LNG stands for liquified natural gas. The natural gas turns into liquid at around -162°C. This way it is 600 times smaller than in its gaseous state, subsequently occupying less space. One of the greatest benefits of LNG as opposed to its gaseous counterpart is that it doesn’t require a pipeline and, therefore, can be transported to remote regions where pipelines can’t be constructed, such as from the US to Europe. It is usually shipped in tanks, like oil. After reaching its final destination, LNG is made from the liquid back into gas and used for producing power, heating, and other things.

However, LNG is not without its fault. Apart from Russia, major liquified gas exporters include the US, Qatar, and Algeria, with cargo carried toward the EU. The geographical location of these states means that the tanks with LNG have to be carried on ships. It would be fine if European ports had the necessary space to accommodate such a big number of tankers but they do not, leading to major queues of ships floating in waters and waiting to be let in.

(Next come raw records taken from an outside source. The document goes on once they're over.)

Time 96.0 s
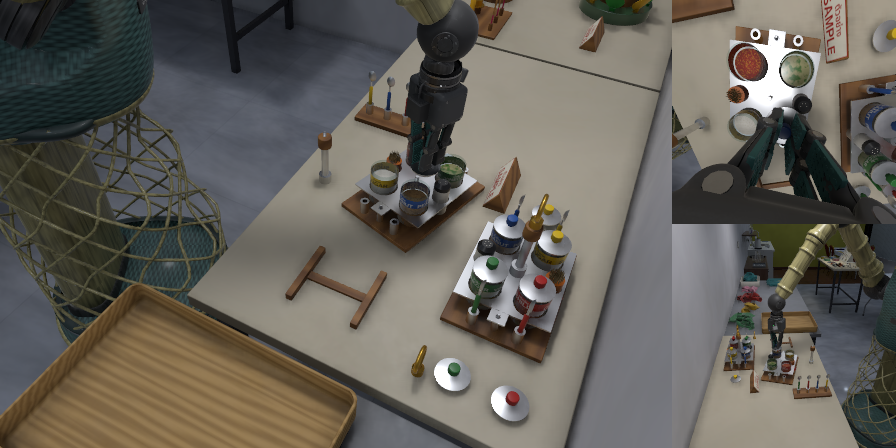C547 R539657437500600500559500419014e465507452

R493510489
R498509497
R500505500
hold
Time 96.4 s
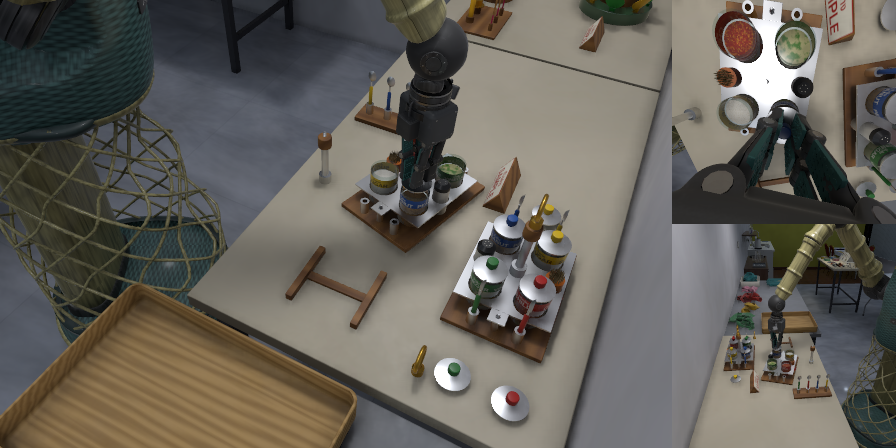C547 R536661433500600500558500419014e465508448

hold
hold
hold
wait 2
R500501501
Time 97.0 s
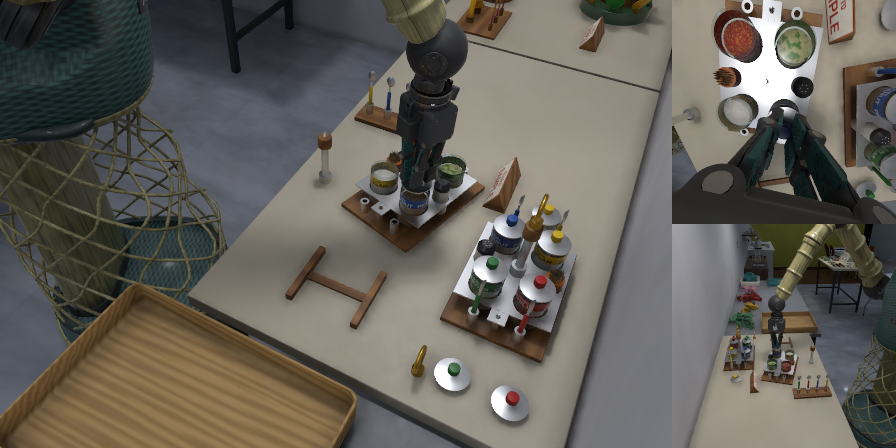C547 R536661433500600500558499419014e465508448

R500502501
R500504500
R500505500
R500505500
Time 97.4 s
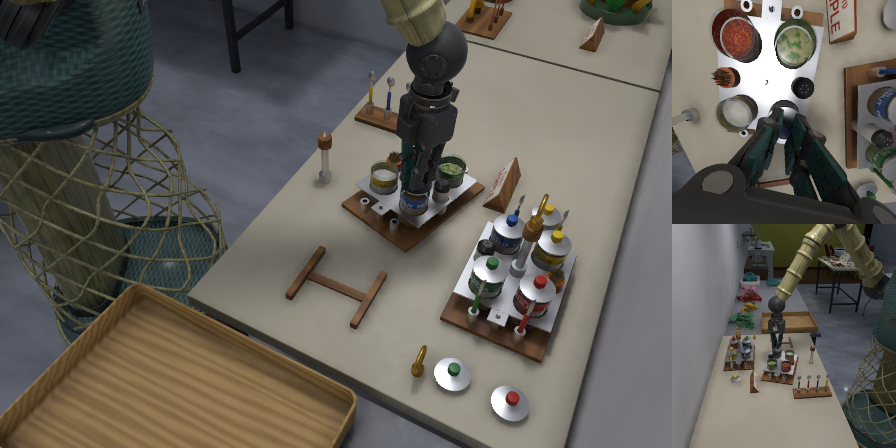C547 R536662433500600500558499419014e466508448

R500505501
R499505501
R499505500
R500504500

Another issue with LNG is that it’s a liquid and requires a special process to be carried on for it to become gas again. This can only be achieved in plants equipped with all the necessary technology which is lacking even in developed countries like Germany, let alone smaller states.

Still, the countries have a lot of hopes for LNG to save them from the global energy crisis. While coal is considered the dirtiest fossil fuel ever with countries trying to avoid its usage, natural gas is less harmful to the environment. If due precautions are taken, LNG isn’t expected to significantly endanger nature, as it often happens with oil. However, one must not forget that it still is a fossil fuel and emits CO2, even if the amount is not as big as with coal.

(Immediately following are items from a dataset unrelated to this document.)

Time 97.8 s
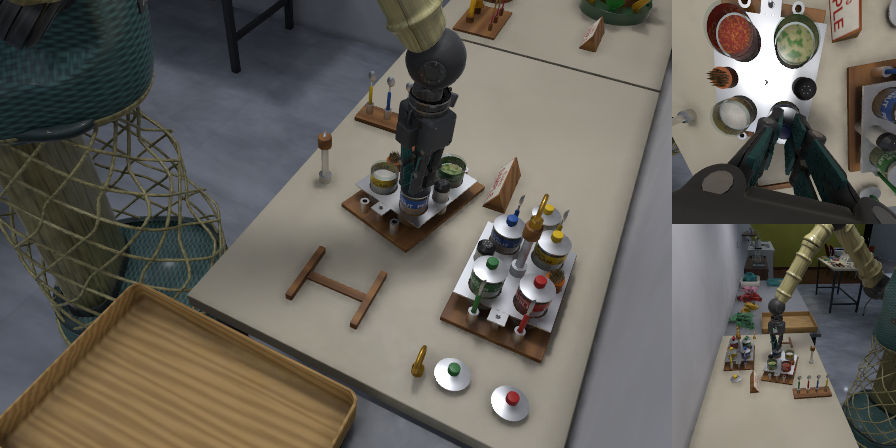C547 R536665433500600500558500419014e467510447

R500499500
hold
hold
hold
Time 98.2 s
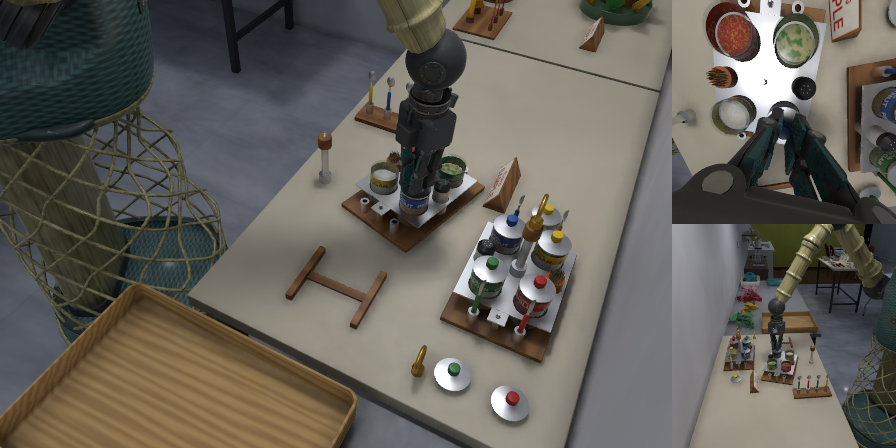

The country pioneering the import of LNG is currently Germany. As Germany’s ports lack the opportunity to dock all the arriving ships at the same time, the country is building a floating terminal to load the cargo on. This terminal can serve not only as a means of transportation or storage but also turn LNG back into gaseous form. Other terminals like this one are already in production.

Chief exporters of LNG to Germany will be UAE and Qatar, as was agreed to earlier this autumn. The former is also a major oil exporter but with rising demand for natural gas, the country’s Abu Dhabi National Oil Company turned its attention to the LNG supply. Germany is being criticized for overlooking the UAE’s participation in the Yemen war and the human rights breaches happening there for the sake of striking the LNG deal. However, the German Government stated that the needs of their citizens come first, and overcoming the energy crisis caused by Russian actions is their chief priority. Still, Germany is not relying only on its Arabic partners in this battle, with German energy company Uniper signing a deal with Australian LNG provider Woodside Energy in September.

Germany is not the only European country seeking a way to solve the energy crisis with the help of LNG. The UK announced a deal with the US just after the COP27 climate change summit in November. The States promised to supply the Kingdom with 10 billion cubic meters of LNG during the following year. However, it’s still unclear if the UK will be able to obtain enough gas by the beginning of winter since the US also needs to ship it to the EU as per the agreement reached several months prior this year.

On November 29 opens the World LNG summit, where global energy prices, floating and onshore terminals, and new LNG technology will be discussed among other issues. Hopefully, the experts will come up with possible solutions for the gradual decarbonization of the LNG business, which is one of the biggest concerns in this industry. If liquified natural gas could be used without emitting any amount of CO2 it would certainly become one of the best ways to tackle the energy crisis.